See Huckabee video on commuting Clemmons' sentence here.
Maurice Clemmons has been shot and killed.

Senate bill consequences

Philip Klein:
In another blow to Democrats' health care claims, the Congressional Budget Office released an analysis on Monday projecting that the Senate health care bill would raise premiums by more than $2,000 on family policies compared to what the cost otherwise would be if Congress were simply to do nothing.
The report, prepared at the request of Sen. Evan Bayh, found that premiums on policies individuals purchase on their own or through the government-run exchanges would cost 10 percent to 13 percent more in 2016 than under current law. In dollar terms, in 2016 an individual policy would cost $5,800 and a family policy would cost $15,200 if the Senate bill were enacted, according to the CBO, compared with $5,500 and $13,100 under the status quo.
Dick Morris: State taxes will go up dramatically under Obamacare because states must expand Medicaid eligibility. Arkansas, for example, will have to increase spending by $402 million.

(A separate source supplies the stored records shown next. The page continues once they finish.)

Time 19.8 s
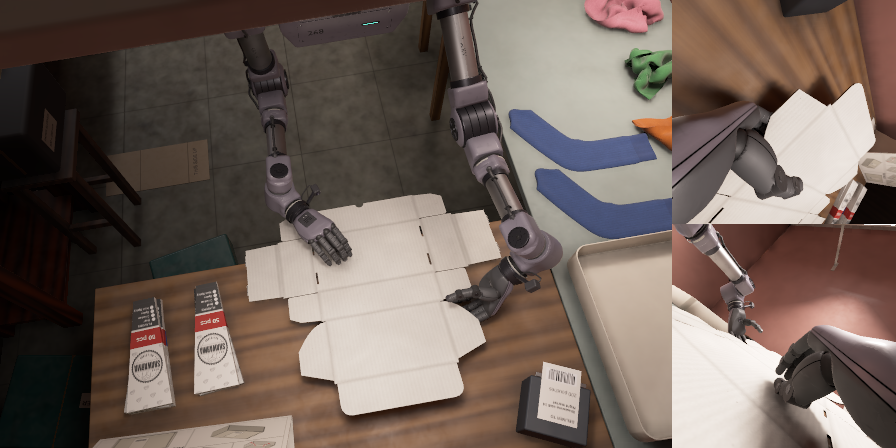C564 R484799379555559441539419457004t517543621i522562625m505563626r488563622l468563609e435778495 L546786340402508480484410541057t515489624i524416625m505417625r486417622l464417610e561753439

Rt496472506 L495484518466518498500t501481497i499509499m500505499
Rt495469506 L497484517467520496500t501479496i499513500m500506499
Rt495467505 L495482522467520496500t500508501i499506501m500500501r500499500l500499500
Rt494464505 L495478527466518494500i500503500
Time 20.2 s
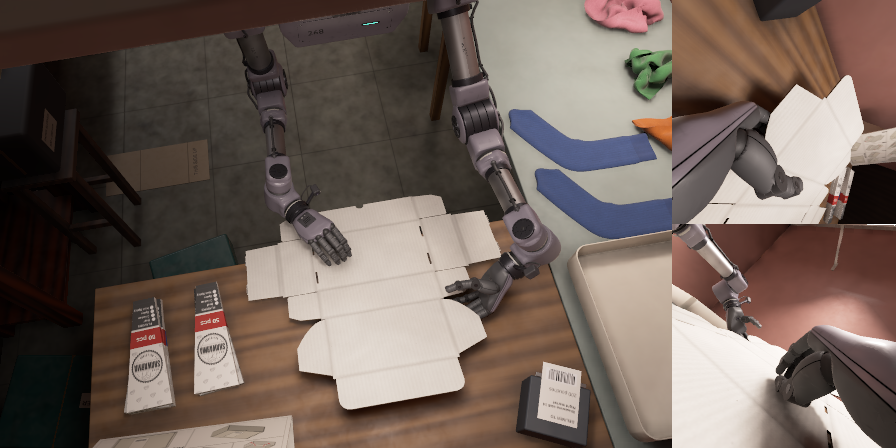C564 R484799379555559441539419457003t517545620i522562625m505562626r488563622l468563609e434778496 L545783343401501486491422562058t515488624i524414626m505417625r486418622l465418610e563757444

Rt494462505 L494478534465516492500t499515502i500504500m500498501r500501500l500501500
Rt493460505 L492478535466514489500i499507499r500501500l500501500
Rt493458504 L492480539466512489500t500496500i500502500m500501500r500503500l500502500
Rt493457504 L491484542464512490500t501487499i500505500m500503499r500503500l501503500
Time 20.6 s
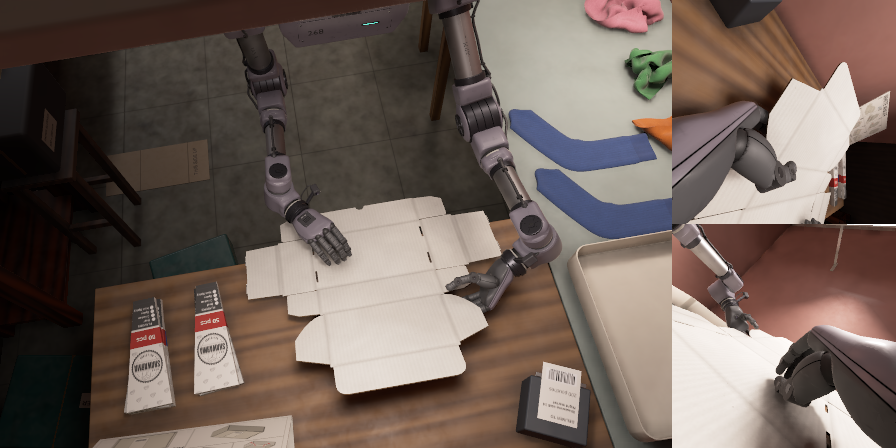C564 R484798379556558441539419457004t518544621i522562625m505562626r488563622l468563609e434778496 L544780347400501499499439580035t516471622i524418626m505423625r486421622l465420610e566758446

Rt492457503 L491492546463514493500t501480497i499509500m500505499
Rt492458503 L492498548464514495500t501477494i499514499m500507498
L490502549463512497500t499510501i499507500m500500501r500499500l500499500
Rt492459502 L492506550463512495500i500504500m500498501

UPDATE: The WSJ has an article on future premiums. As usual, information is conflicting.
Thomas Sowell is always thought-prevoking.
Here is a math problem for you: Assume that the legislation establishing government control of medical care is passed and that it "brings down the cost of medical care." You pay $500 a year less for your medical care, but the new costs put on employers is passed on to consumers, so that you pay $300 a year more for groceries and $200 a year more for gasoline, while the new mandates put on insurance companies raise your premiums by $300 a year, how much money have you saved?